In this installment, Hobbs and Shaw are clearly painted as the yin to the other’s yang – the Tango to the other’s Cash. We see them both go through their day when we first meet them; a day where Johnson’s Hobbs busts up a tattoo parlor as Statham’s Shaw busts up a fashion show. One is class, the other a street tough. The two are recruited by the CIA (represented by Deadpool 2’s Ryan Reynolds and Rob Delaney) to recover a programmable virus stolen by Brixton (Idris Elba), a former partner of Shaw’s – now a cyborg regenerated by Etreon, a big bad multinational whose goal is world domination through technological evolution. It turns out that Shaw’s sister Hattie (Vanessa Kirby) stole the virus from Brixton during a failed M-I6 raid for which she is blamed. Brixton’s crew likewise gets Hobbs and Shaw and Hattie framed collectively as terrorists, so the trio sets out to save Hattie from the virus in her system while taking down Brixton, all with only 72 hours to spare before the virus in her system metastasizes and becomes airborne – killing everyone in the world. Along the way, Hobbs has to learn the value of family, while both he and Shaw learn the only way they can win is by working together.
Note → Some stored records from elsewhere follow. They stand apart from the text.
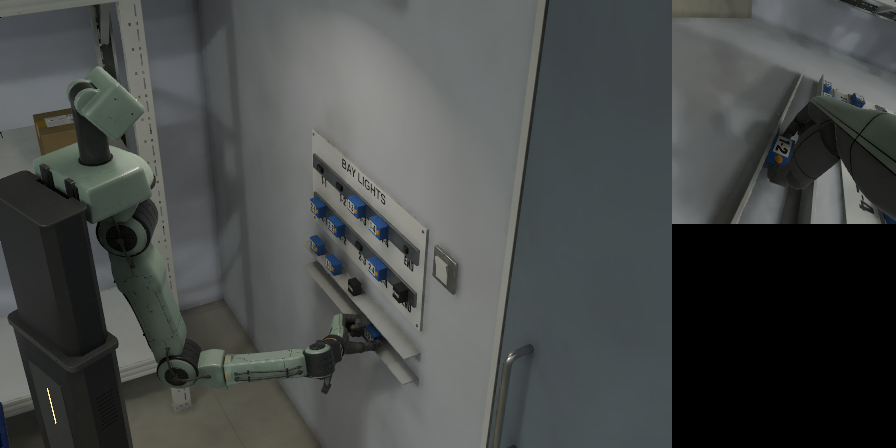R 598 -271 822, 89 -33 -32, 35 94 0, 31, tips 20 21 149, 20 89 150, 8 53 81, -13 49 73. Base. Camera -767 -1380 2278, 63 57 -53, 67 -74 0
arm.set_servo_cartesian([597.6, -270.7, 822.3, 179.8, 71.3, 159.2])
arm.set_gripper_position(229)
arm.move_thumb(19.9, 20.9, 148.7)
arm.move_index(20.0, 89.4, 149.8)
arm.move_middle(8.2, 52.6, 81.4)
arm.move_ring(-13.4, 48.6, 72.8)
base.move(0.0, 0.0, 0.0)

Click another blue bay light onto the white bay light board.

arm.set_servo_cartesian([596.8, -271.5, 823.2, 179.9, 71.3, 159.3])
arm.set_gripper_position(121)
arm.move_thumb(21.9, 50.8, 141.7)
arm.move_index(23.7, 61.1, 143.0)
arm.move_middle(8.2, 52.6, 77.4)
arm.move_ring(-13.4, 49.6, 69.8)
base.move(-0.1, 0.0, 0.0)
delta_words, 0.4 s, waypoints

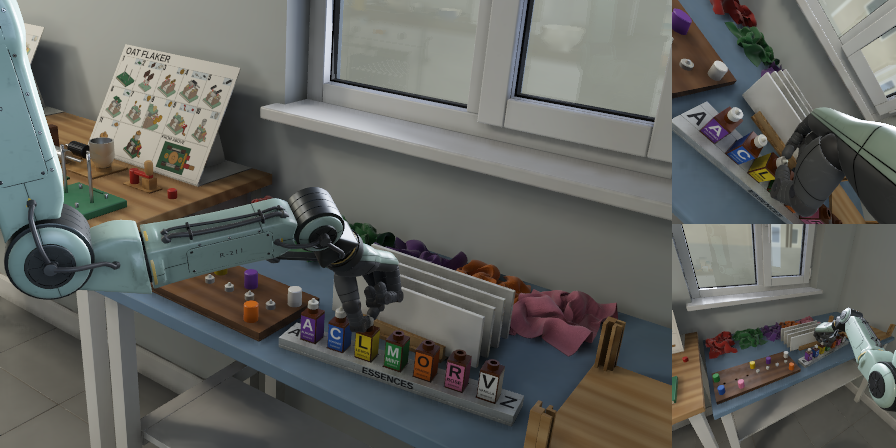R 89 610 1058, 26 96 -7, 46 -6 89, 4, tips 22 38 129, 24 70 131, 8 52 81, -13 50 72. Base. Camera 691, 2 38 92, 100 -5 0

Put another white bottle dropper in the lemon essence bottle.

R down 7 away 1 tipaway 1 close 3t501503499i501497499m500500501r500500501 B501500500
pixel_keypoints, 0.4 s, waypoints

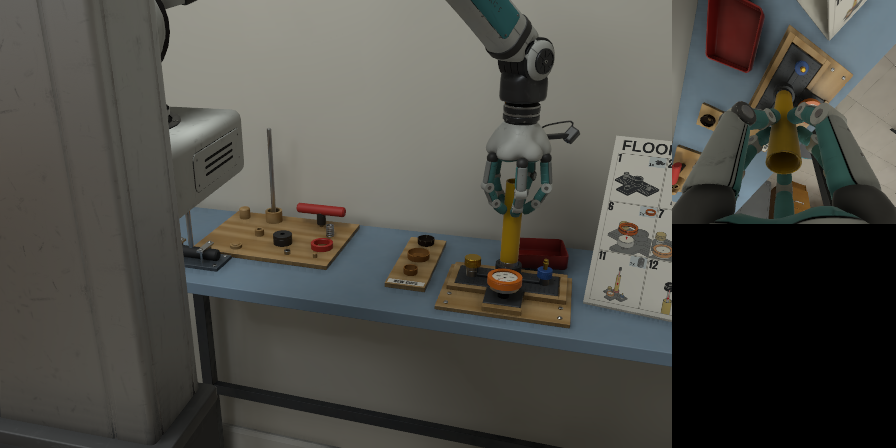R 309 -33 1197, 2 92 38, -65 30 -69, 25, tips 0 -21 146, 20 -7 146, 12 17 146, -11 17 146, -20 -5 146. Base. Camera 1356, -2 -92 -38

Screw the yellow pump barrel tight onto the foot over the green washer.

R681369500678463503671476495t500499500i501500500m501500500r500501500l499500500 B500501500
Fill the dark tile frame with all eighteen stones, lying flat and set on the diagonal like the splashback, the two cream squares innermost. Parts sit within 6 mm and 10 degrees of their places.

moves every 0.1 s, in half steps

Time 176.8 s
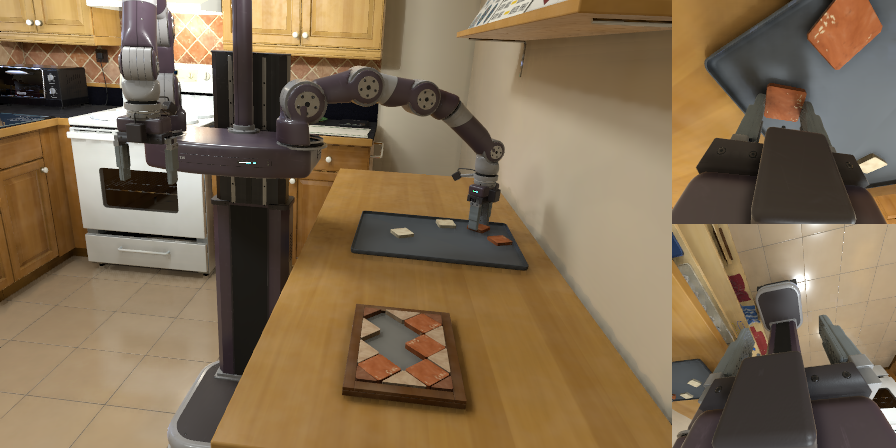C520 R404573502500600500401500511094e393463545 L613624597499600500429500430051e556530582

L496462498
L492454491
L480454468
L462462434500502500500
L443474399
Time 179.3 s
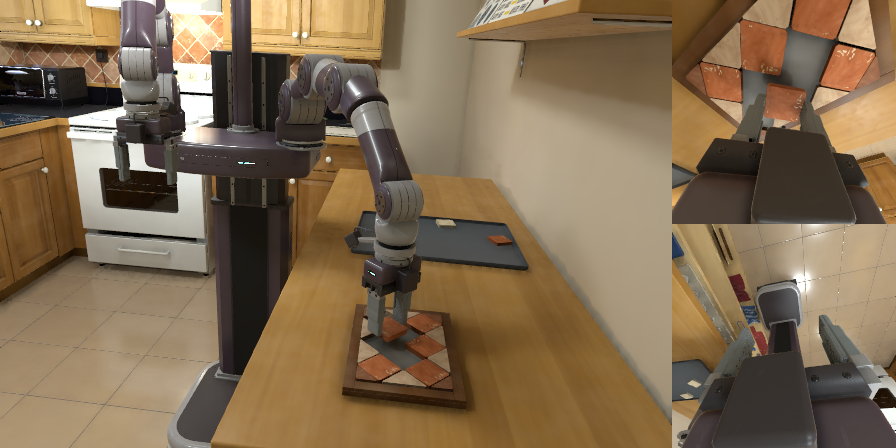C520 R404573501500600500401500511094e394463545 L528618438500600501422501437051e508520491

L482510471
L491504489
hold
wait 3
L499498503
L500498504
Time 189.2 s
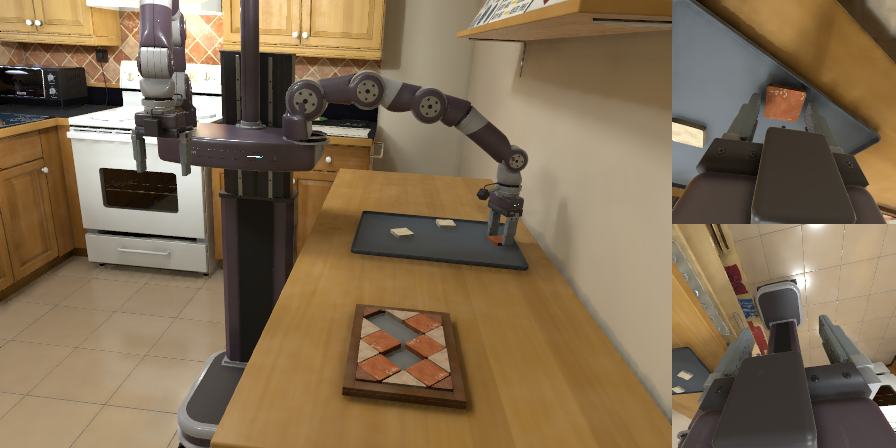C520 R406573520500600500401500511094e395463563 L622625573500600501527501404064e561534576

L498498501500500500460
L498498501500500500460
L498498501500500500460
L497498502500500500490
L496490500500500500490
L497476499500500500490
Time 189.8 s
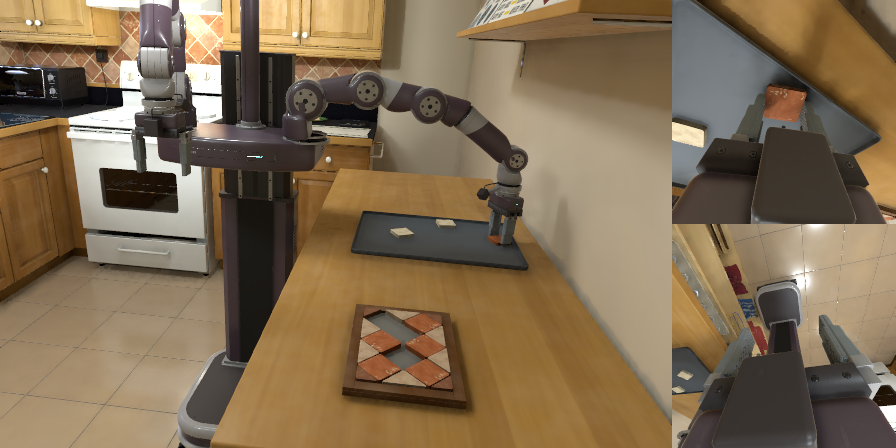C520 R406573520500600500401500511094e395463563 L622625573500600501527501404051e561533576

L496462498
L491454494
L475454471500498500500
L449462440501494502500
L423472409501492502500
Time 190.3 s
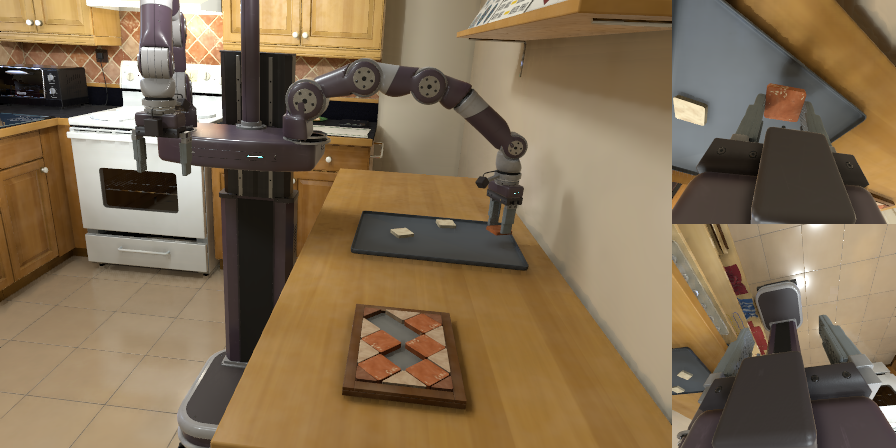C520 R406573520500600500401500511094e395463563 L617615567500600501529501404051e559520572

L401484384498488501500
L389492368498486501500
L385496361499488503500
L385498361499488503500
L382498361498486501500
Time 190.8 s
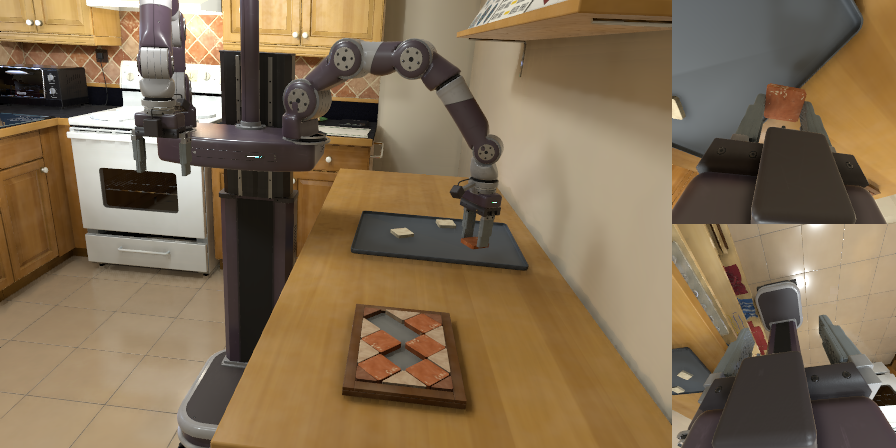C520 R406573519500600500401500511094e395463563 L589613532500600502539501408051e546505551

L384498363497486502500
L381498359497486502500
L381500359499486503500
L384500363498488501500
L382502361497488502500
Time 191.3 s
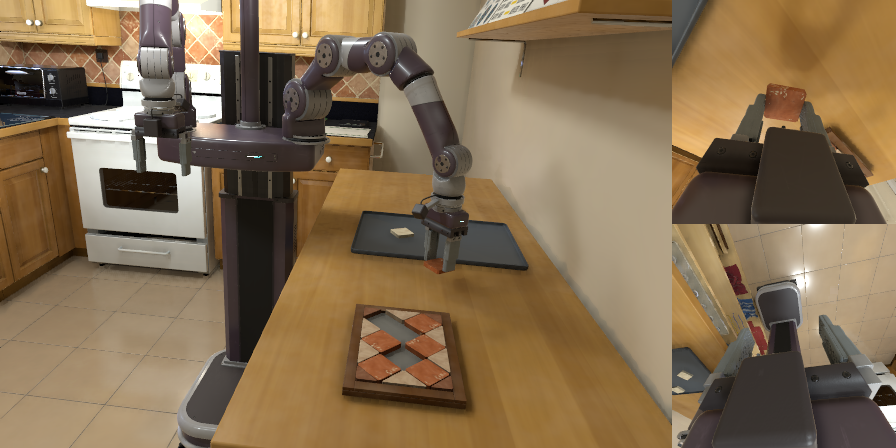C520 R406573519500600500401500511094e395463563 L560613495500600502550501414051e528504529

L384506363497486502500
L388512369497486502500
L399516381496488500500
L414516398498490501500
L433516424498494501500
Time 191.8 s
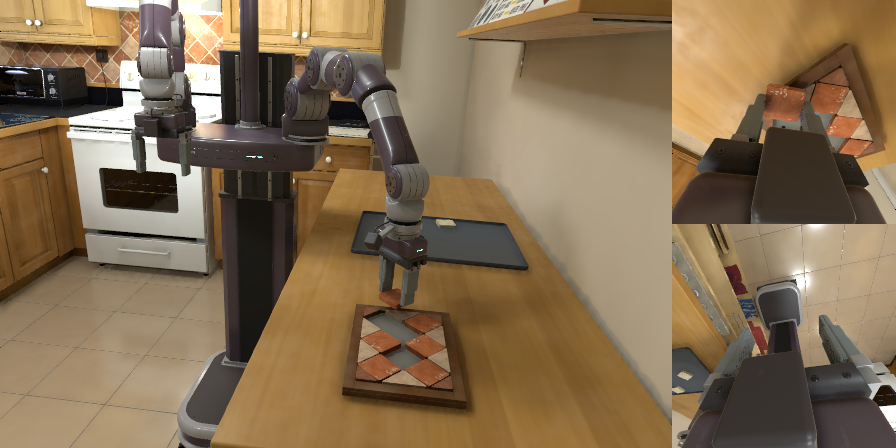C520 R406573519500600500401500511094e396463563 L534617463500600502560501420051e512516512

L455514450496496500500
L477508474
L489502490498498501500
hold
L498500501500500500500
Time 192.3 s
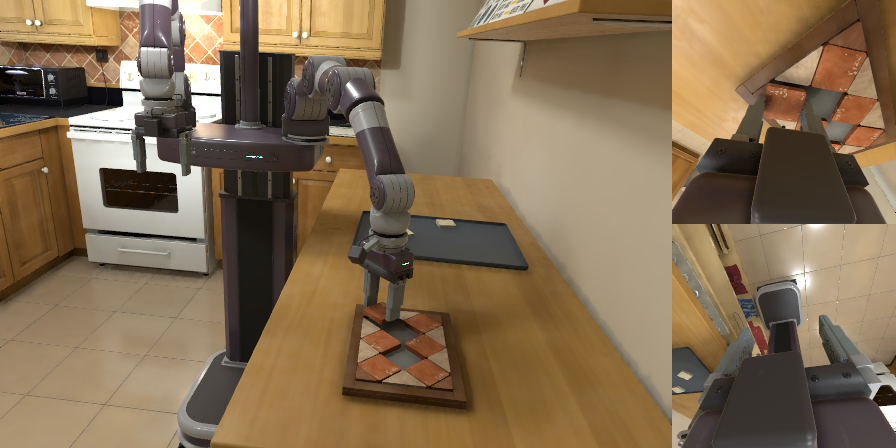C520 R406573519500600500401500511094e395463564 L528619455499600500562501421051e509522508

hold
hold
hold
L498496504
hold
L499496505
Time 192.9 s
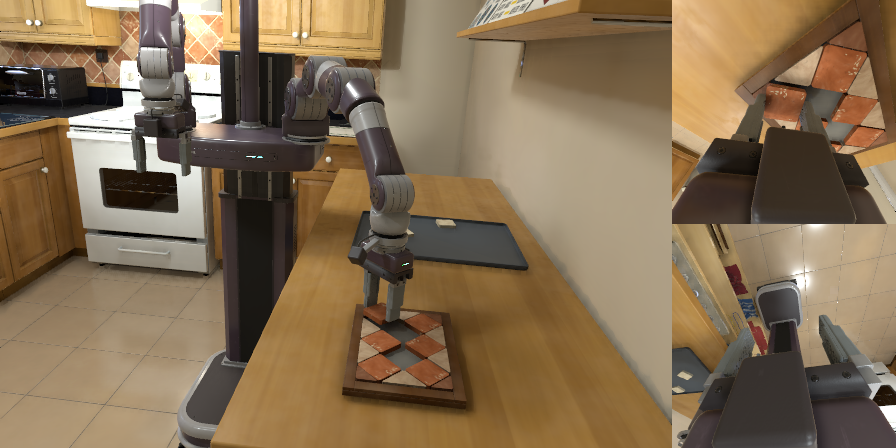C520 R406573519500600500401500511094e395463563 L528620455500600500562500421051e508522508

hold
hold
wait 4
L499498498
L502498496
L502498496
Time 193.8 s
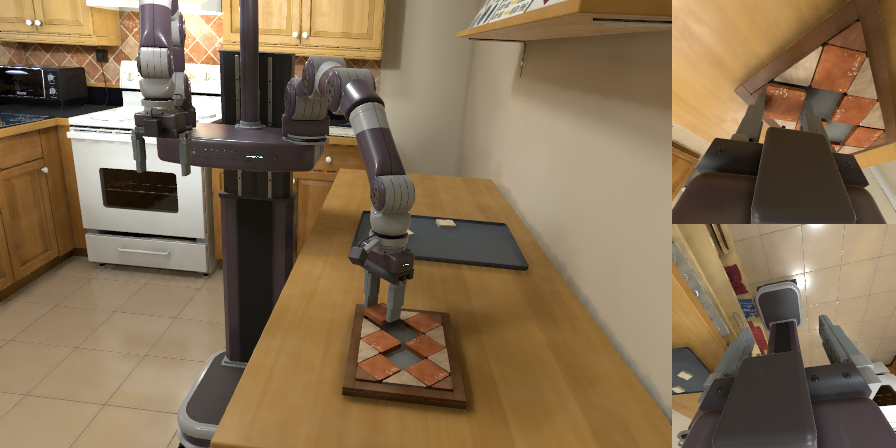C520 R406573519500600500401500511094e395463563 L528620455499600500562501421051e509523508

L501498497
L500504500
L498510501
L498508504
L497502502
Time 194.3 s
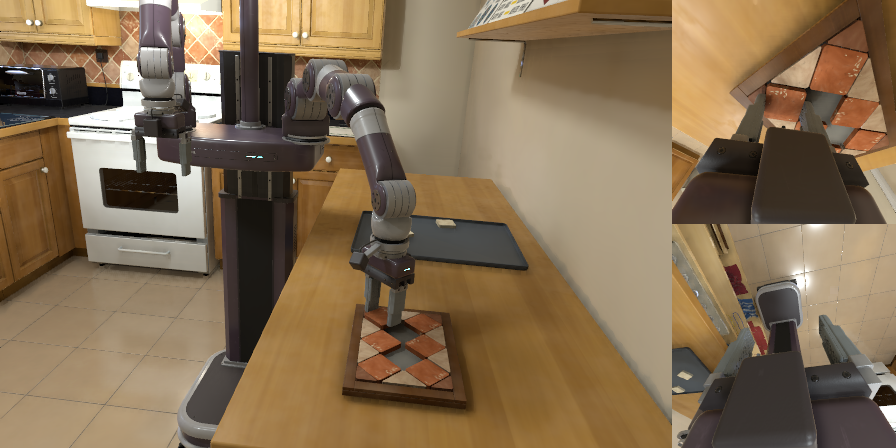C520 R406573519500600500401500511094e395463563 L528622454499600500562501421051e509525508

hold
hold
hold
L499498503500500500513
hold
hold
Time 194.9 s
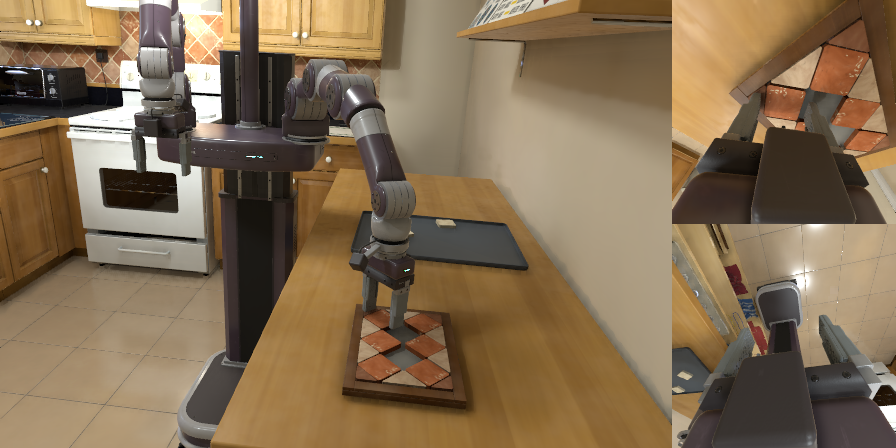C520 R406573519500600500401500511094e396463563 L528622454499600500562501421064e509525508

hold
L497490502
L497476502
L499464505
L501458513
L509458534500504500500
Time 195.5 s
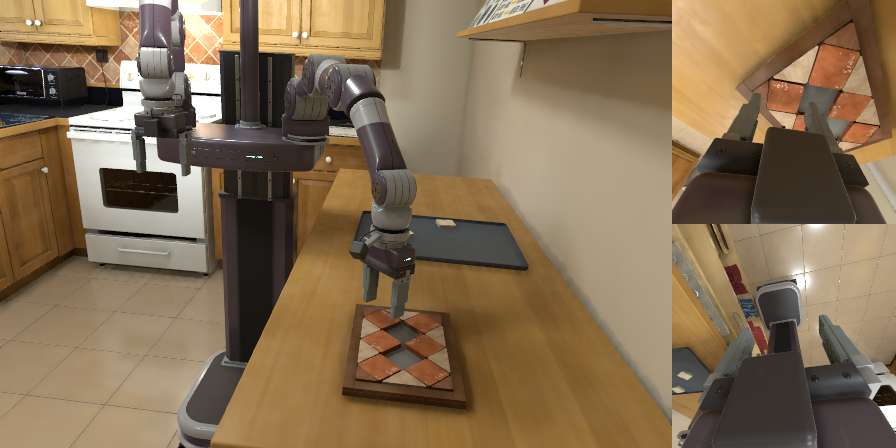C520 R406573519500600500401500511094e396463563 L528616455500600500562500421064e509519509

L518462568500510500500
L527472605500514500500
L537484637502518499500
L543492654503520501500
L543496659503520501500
This is not a film where subtlety is used in laying out plot points. It’s a loud, brash take on a ridiculous spy movie. It’s likely akin to what Vin Diesel was trying to do with the xXx franchise; make an in your face version of what a Bond movie’s main ticks are — cool gadgets, fast cars, crazy escapes — and ramp them up to 11. That’s not to say the movie is bad or unwatchable. Statham and Johnson infuse this film with all the comic charisma they can muster and it shows. Their banter and shared screentime are among the best elements of the film. Similarly, Vanessa Kirby is great in this film and is given much more to do here than she was in Mission Impossible: Fallout; she has movie star charisma written all over her and I look forward to seeing here in more films. Idris Elba and Ryan Reynolds are both having a blast with this film and they chew the scenery with aplomb. The film also has some great surprise cameos. That being said, the film’s big bad leaves a lot to be desired and seems set up to be a recurring nemesis. Also, there’s a bit of a sense of diminishing returns on the stunts in the film. In the Will Smith/Mark Wahlberg film, The Good Guys, there’s a joke scene where Dwayne Johnson and Samuel L. Jackson see the bad guys on the ground and jump off a building to catch them and very obviously die. Here, that exact same scenario happens to a very similar degree and Johnson still crashes to the ground but only has a few pieces of glass on his arm. The film just expects you to accept that the same way you’ll accept a multi-million dollar F1 Mclaren being chased down by a transforming motorcycle. It’s silly. But at the same time, the kind of silly that makes you laugh versus roll your eyes.

Hobbs and Shaw is an over the top stylized action buddy/cop comedy that throws it back to the kind of unbelievable plots to which fans of the latter-day Fast and Furious films have grown accustomed. If you’re a fan of The Rock and films like Central Intelligence and Rampage and Statham films like Spy, this is right up your alley. If you’re looking for something a little more grounded, this might not be for you. That all being said, be sure to stay through to the end of the film as the film has 3 mid/post credits scenes.